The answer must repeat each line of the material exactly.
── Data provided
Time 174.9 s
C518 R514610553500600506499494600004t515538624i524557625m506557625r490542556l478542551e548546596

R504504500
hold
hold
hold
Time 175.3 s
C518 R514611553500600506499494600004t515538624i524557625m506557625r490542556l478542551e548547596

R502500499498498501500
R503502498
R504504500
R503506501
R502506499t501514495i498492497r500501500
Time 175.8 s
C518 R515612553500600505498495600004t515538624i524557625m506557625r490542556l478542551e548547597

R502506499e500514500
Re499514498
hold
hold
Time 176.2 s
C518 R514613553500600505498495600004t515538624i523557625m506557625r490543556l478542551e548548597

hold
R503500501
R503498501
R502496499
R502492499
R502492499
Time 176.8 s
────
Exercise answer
Time 174.9 s
C518 R514610553500600506499494600004t515538624i524557625m506557625r490542556l478542551e548546596

R504504500
hold
hold
hold
Time 175.3 s
C518 R514611553500600506499494600004t515538624i524557625m506557625r490542556l478542551e548547596

R502500499498498501500
R503502498
R504504500
R503506501
R502506499t501514495i498492497r500501500
Time 175.8 s
C518 R515612553500600505498495600004t515538624i524557625m506557625r490542556l478542551e548547597

R502506499e500514500
Re499514498
hold
hold
Time 176.2 s
C518 R514613553500600505498495600004t515538624i523557625m506557625r490543556l478542551e548548597

hold
R503500501
R503498501
R502496499
R502492499
R502492499
Time 176.8 s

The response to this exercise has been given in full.